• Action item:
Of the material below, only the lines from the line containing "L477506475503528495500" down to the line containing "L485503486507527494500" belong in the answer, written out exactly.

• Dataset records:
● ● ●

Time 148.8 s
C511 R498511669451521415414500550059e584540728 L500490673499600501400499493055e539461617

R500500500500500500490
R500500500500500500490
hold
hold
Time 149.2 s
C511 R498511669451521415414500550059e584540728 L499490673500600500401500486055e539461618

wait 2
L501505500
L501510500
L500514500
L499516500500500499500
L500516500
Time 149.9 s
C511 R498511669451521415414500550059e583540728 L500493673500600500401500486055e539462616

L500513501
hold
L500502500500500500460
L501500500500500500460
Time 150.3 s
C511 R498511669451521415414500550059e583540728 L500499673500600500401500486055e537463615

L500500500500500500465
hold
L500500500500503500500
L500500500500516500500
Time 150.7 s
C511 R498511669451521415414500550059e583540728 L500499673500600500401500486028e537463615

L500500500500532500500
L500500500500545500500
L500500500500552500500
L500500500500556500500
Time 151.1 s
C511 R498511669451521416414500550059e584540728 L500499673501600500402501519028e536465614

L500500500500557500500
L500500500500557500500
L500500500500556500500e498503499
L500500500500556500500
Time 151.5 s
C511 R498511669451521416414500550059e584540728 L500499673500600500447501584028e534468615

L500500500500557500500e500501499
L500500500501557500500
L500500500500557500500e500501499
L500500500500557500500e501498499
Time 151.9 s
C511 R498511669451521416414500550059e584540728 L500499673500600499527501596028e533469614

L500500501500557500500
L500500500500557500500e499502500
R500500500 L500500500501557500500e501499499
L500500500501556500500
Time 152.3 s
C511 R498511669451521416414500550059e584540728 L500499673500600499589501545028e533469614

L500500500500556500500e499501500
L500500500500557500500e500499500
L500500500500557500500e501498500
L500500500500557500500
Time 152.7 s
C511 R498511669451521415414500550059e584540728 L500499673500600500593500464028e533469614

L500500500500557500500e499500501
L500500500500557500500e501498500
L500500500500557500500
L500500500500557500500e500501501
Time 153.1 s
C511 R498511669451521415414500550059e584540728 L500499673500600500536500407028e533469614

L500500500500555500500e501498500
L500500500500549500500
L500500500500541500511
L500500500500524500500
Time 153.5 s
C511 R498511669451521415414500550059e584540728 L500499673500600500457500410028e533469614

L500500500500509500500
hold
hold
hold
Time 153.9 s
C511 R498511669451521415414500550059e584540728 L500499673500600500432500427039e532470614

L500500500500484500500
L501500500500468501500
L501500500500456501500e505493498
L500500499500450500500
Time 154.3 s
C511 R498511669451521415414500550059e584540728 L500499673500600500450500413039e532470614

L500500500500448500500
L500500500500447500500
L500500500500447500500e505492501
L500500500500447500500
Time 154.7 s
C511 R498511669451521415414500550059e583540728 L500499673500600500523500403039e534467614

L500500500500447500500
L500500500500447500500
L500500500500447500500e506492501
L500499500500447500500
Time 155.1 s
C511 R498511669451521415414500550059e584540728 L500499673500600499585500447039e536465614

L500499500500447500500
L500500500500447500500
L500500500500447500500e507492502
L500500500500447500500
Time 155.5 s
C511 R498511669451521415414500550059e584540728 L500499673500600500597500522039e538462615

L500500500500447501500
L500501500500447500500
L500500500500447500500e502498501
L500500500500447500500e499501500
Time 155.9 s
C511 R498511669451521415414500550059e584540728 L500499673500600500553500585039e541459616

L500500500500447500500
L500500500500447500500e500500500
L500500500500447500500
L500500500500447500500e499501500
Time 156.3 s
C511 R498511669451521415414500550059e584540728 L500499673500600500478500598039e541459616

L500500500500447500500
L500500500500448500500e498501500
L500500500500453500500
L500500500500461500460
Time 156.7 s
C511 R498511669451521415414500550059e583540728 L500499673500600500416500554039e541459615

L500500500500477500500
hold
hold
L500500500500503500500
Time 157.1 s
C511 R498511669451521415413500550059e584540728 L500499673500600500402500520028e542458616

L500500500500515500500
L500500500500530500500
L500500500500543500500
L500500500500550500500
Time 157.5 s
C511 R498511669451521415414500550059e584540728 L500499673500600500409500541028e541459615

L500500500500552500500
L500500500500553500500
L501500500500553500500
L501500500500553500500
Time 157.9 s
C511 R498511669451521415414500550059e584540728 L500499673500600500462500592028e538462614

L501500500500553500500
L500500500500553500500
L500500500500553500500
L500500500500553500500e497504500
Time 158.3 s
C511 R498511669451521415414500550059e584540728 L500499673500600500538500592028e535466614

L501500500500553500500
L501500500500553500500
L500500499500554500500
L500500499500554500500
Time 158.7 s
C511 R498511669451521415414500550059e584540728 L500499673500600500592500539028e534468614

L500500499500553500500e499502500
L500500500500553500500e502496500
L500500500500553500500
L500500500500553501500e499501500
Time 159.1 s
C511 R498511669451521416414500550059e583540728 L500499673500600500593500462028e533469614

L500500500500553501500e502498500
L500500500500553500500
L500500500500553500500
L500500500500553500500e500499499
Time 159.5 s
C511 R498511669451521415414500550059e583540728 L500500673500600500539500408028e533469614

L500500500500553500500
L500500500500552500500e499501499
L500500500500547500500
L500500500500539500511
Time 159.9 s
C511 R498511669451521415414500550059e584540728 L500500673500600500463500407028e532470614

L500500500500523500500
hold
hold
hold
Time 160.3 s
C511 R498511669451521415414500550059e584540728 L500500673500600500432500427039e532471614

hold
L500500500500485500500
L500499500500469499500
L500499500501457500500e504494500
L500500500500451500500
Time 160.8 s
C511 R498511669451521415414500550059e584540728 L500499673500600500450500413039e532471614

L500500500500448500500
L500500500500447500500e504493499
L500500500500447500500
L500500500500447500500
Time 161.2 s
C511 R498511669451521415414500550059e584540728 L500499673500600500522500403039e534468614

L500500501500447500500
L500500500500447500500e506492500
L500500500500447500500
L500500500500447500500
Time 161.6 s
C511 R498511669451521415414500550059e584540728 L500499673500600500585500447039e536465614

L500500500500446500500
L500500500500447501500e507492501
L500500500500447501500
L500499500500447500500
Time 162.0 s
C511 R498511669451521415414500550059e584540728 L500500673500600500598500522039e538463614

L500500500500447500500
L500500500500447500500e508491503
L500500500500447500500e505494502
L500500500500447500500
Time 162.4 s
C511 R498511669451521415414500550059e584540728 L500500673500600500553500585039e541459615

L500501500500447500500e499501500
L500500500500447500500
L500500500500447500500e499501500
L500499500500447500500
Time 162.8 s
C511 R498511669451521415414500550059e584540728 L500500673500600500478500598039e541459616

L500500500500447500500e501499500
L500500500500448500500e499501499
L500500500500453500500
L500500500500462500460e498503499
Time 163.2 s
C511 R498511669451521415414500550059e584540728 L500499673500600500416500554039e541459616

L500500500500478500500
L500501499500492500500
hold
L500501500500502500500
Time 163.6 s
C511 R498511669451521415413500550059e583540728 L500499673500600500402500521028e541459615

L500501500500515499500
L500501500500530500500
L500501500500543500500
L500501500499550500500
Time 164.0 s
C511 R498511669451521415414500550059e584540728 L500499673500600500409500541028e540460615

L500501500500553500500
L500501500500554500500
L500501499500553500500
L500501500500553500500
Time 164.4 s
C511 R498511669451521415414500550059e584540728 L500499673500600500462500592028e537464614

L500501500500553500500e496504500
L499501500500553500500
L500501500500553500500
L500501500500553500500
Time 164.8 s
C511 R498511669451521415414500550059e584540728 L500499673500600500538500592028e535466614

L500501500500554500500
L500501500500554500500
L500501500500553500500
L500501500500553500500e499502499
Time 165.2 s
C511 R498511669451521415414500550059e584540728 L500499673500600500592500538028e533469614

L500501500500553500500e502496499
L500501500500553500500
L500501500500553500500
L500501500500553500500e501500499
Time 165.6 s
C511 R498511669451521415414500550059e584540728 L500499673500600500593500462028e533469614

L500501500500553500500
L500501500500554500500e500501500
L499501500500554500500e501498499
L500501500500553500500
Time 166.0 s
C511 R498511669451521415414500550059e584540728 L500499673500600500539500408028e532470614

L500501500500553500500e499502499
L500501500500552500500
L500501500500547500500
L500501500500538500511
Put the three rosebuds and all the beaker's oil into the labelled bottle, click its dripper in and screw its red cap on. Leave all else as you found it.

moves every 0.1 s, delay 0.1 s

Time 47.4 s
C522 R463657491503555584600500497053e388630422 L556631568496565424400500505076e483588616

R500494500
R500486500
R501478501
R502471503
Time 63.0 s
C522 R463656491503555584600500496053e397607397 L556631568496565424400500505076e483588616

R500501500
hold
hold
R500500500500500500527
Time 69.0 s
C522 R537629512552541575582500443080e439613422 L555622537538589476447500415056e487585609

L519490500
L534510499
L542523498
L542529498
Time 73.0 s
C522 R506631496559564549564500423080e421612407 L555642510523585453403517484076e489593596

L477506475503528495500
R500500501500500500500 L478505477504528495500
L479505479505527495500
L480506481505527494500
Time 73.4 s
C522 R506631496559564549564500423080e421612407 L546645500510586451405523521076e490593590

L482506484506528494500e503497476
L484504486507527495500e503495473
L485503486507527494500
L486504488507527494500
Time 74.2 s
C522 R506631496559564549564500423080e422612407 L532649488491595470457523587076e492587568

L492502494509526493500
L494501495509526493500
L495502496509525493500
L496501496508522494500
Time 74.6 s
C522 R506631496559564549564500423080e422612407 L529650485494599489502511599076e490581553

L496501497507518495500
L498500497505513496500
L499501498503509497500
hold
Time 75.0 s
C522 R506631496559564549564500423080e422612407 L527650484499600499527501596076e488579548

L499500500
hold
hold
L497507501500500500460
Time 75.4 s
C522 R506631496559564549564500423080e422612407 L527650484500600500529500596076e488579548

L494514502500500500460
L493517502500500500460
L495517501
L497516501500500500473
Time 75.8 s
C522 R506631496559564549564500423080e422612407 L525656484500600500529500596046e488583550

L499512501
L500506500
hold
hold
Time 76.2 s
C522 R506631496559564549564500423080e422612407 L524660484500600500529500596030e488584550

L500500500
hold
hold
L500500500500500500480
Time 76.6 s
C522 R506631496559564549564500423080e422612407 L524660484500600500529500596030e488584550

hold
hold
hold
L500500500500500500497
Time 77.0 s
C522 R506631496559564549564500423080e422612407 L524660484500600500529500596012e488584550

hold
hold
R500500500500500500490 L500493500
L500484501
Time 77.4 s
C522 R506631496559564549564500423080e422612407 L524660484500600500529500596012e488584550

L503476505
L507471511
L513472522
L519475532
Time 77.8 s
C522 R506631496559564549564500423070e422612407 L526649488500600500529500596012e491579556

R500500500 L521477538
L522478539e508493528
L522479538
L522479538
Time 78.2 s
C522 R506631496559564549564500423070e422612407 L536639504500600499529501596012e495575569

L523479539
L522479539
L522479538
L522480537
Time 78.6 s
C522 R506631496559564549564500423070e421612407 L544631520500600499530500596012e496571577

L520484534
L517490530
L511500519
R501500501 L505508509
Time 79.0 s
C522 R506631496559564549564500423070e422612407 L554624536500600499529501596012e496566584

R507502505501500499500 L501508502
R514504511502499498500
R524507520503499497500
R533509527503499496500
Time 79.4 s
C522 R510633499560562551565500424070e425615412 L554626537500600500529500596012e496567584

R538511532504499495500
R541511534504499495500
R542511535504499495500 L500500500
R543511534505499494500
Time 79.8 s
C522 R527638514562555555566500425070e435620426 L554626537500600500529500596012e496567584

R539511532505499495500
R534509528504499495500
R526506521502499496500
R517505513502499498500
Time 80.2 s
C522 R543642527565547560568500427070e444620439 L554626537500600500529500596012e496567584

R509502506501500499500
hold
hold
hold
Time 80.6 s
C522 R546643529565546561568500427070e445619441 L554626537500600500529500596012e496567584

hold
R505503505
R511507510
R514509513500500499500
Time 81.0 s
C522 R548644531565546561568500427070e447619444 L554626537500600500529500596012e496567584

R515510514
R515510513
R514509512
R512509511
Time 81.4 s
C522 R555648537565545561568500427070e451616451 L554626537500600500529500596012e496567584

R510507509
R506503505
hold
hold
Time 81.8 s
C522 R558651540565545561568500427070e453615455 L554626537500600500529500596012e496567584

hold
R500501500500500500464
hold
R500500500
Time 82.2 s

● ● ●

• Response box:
L477506475503528495500
R500500501500500500500 L478505477504528495500
L479505479505527495500
L480506481505527494500
Time 73.4 s
C522 R506631496559564549564500423080e421612407 L546645500510586451405523521076e490593590

L482506484506528494500e503497476
L484504486507527495500e503495473
L485503486507527494500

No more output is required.